Sources, Measurement, and Correction of Apparent Anisotropy in WCSB Seismic Interpretation

Apparent anisotropy in a seismic dataset arises from at least four distinct sources that contribute in varying proportions depending on the geological setting and the data acquisition and processing parameters. True rock anisotropy (η greater than 0) is the most physically meaningful source and arises from aligned clay minerals in shale (illite and smectite clay platelets aligned subparallel to bedding create faster horizontal P-wave propagation than vertical), fine-scale lamination below the seismic resolution limit (the long-wavelength effective medium of alternating thin layers has higher horizontal velocity than the arithmetic mean of the individual layer vertical velocities), and stress-induced crack closure (horizontal minimum-stress opening closes vertical micro-cracks and creates a vertical crack-free, fast-horizontal medium). In the Montney siltstone, all three mechanisms are active simultaneously, creating composite VTI anisotropy with η values of 0.05 to 0.10 across the formation that must be characterised by VSP measurement before accurate depth conversion is possible.
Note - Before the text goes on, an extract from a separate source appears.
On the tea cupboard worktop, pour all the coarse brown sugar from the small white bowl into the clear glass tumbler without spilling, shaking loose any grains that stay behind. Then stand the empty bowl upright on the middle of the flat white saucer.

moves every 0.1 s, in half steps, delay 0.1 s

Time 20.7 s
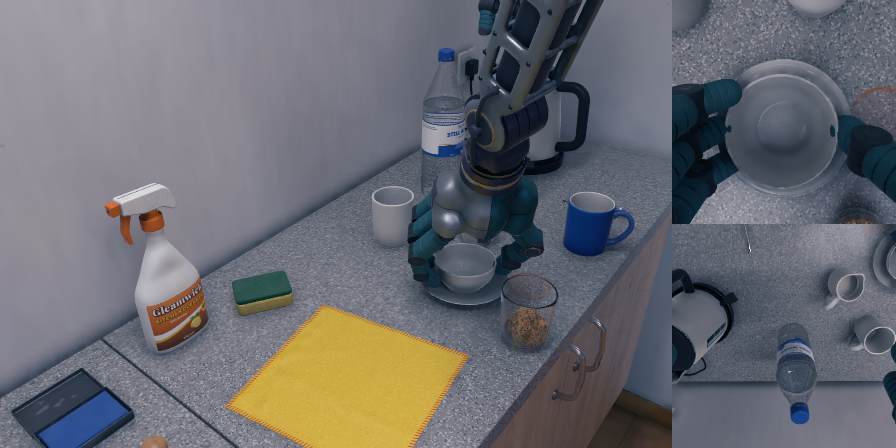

Structural dip contributes an apparent anisotropy to all CMP reflection data because the NMO velocity in a dipping-layer geometry is a function of both the true velocity and the reflector dip relative to the surface receiver spread azimuth. The dip effect is azimuthally asymmetric: receivers up-dip from the source observe shorter travel times than receivers at the same offset in the down-dip direction, creating a dip-direction moveout difference that the NMO velocity analysis software sees as an anisotropic moveout unless the velocity analysis is performed separately for each azimuth sector (azimuthal velocity analysis). In the Alberta Foothills, where structural dips of 15 to 35 degrees and complex fold geometries are combined with moderate true rock anisotropy in the Cretaceous shale sequences overlying the hydrocarbon-bearing reservoirs, the combined apparent anisotropy from dip and true rock anisotropy can cause NMO velocity overestimates of 8 to 20 percent, necessitating PSDM and anisotropic depth migration for reliable structural mapping.

Processing artifacts can contribute to apparent anisotropy through several mechanisms. Multiple reflections (primary reflection energy that has bounced between reflecting interfaces more than once) arrive at offset receivers at times that are different from the predicted primary NMO moveout, causing velocity analysis software to pick a false stacking velocity that partially stacks the multiple along with the primary. This false velocity is biased high (multiples move out faster than primaries for the same reflector depth), adding to the apparent anisotropy measured by comparing stacking velocity to VSP vertical velocity. Residual near-surface velocity variation (short-wavelength variations in the near-surface velocity field not accounted for in the static corrections) introduces a residual travel time moveout in the CMP gathers that mimics the pattern of anisotropic moveout. Modern processing flows include multiple attenuation (SRME, parabolic Radon demultiple), surface-consistent statics, and residual moveout correction steps specifically designed to remove these processing artifacts before the NMO velocity field is used in depth conversion or AVO analysis.